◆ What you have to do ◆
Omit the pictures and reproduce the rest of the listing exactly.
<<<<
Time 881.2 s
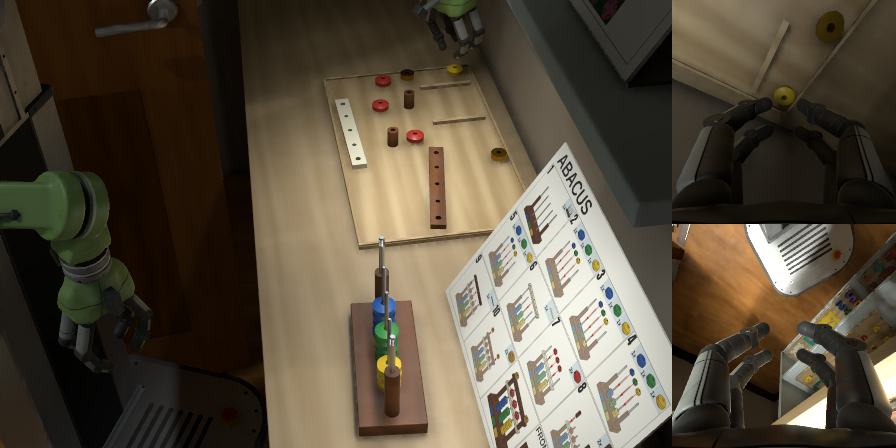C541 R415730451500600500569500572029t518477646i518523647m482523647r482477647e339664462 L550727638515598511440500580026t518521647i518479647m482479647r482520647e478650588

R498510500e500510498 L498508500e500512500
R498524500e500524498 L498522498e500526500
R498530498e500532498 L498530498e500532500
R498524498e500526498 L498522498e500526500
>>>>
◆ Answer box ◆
Time 881.2 s
C541 R415730451500600500569500572029t518477646i518523647m482523647r482477647e339664462 L550727638515598511440500580026t518521647i518479647m482479647r482520647e478650588

R498510500e500510498 L498508500e500512500
R498524500e500524498 L498522498e500526500
R498530498e500532498 L498530498e500532500
R498524498e500526498 L498522498e500526500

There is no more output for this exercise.